BASIC09, on the other hand, has a Boolean type, and a Boolean only takes up one byte of memory, so it’s easy to write:

```
PROCEDURE sieve
BASE 0
DIM i,k,prime,count:INTEGER; flags(8191):BOOLEAN
PRINT DATE$
PRINT "Only one iteration"
FOR i:=0 TO SIZE(flags)-1
flags(i):=TRUE
NEXT i
count:=0
FOR i:=0 TO SIZE(flags)-1
IF flags(i) THEN
prime:=i+i+3
FOR k:=i+prime TO SIZE(flags)-1 STEP prime
flags(k):=FALSE
NEXT k
count:=count+1
ENDIF
NEXT i
PRINT count;" primes"
PRINT DATE$
```

This deserves a little explanation: since the BASIC original uses zero as a subscript, we use the BASIC09 “BASE 0” statement to permit zero subscripts. I’ve recently found out that in Color BASIC, given an array dimensioned with DIM x(3), you actually have a four element array, with subscripts running from 0 to 3 inclusive. If that’s documented anywhere, I have yet to find it.

And the output:

19/05/18 07:37:48 Only one iteration 1899 primes 19/05/18 07:38:03

So the run time is somewhere between fourteen and sixteen seconds. The BASIC09 “dir” command shows that the code size is 323 bytes, and the data size is 8229 bytes; support for a reasonable set of primitive types makes the difference between easily fitting in a 64K address space and an OM error.

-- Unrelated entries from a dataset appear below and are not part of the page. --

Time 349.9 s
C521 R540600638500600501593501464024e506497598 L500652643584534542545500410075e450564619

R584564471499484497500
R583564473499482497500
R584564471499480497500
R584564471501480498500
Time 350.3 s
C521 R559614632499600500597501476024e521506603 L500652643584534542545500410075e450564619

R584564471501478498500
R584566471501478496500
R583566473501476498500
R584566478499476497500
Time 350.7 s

(By the way, the *BYTE* article has tables of results for various processors and languages, with Z80 systems split out into their own table. The best Z80 time, using a Digital Research PL/I compiler, is fourteen seconds… ERRATUM: I didn’t notice that the PL/I code did ten iterations, and it’s not fair to compare ten iterations in PL/I with one in BASIC09.)

## Thanks

Thanks to Maury Markowitz for asking about benchmarks and to archive.org for the archives of computing magazines.

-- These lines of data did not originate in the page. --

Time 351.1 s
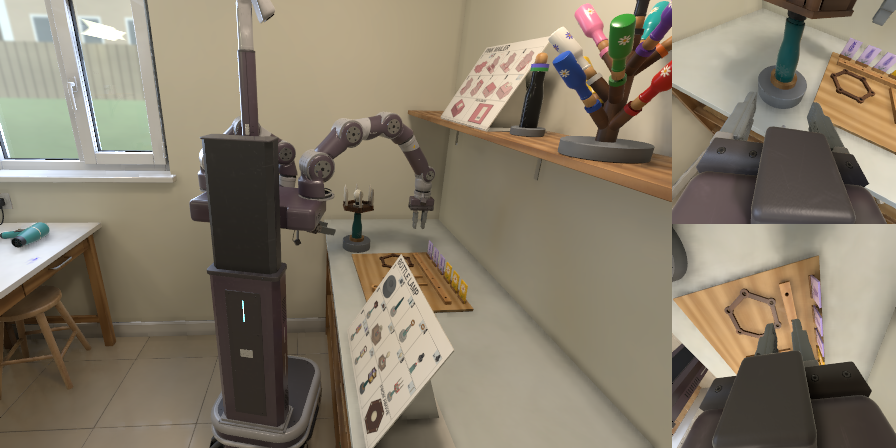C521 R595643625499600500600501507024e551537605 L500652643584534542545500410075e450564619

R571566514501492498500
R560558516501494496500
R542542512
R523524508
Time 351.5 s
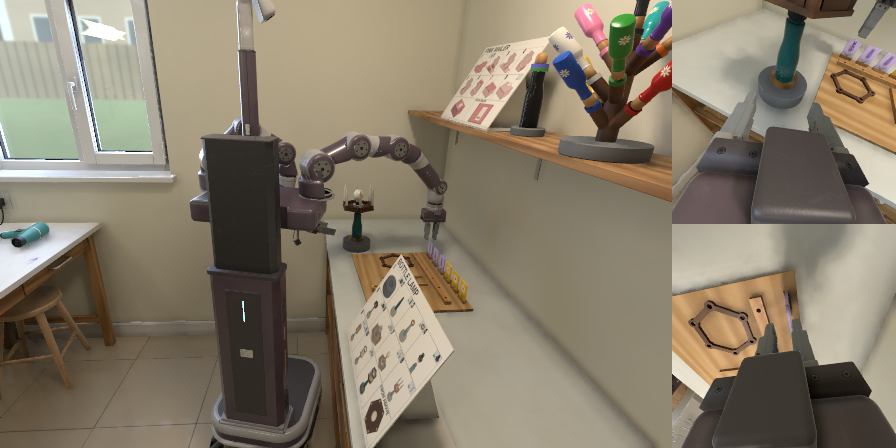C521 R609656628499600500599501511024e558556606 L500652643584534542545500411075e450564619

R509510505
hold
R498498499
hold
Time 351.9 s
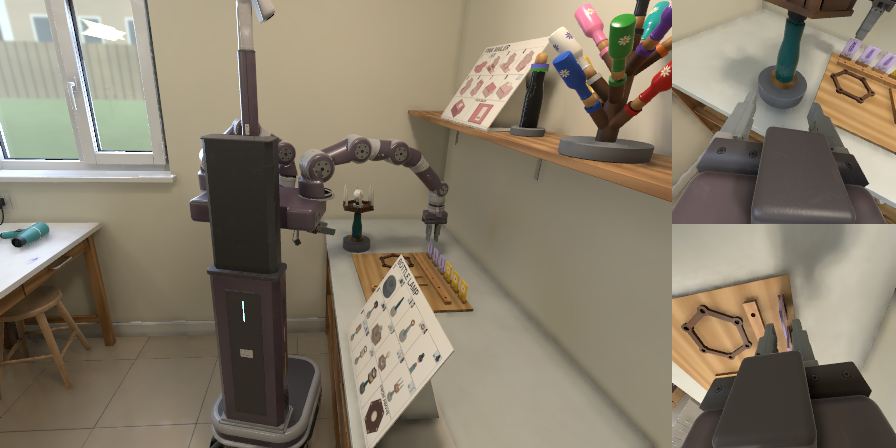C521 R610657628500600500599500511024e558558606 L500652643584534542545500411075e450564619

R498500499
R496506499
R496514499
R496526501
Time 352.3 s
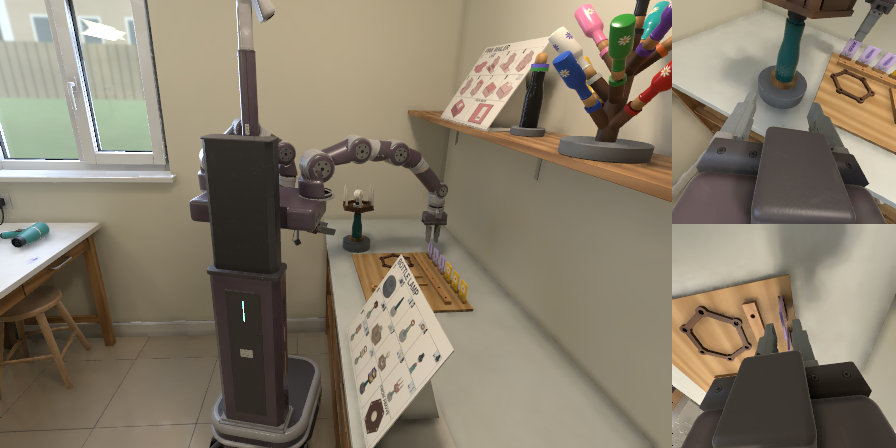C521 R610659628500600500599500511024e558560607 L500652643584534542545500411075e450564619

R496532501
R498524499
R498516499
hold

Fascinating. Thanks for writing this up.

It was educational. Turns out that Color BASIC sets numeric variables to zero when they’re created (and I bet strings to “”), but BASIC09 is like C: unintialized variables have random de garbage.

BTW, there are results listed for BASIC compilers for the Ahl benchmark. A compiler worth its salt will notice ^2 can be turned into a simple multiply. This is the same issue that came up with Dhrystone 1, which didn’t bother to do something with the operations performed, so that an optimizing compiler could make most of the benchmark go away. There was a Dhrystone 2 that kept it from happening. I used to have a copy of a Motorola white paper taking Intel to task, I believe about citing Dhrystone 1 results for the 80386 in comparisons with the 68020.

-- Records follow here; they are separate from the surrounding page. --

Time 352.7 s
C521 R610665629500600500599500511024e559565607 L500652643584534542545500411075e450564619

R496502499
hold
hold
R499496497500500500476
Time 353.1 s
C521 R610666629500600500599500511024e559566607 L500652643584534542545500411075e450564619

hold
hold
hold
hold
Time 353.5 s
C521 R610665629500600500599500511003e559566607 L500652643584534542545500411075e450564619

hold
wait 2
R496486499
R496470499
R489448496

For completeness’s sake, I removed the timing info from sieve itself and wrote a wrapper that saved DATE$, ran sieve ten times, and then printed the saved DATE$ value and the current DATE$ value–that cuts the variation in possible time results and puts it on an even playing field with the other versions that do ten iterations. The result: ten iterations took between 114 and 115 seconds, though the range has to be two seconds (in the best case, the starting time is just before the second after what’s shown and the ending time is barely past what’s show, and the worst case is the other way around). In any case, it means one iteration is between 11.4 and 11.6 seconds, considerably better than what one iteration indicated.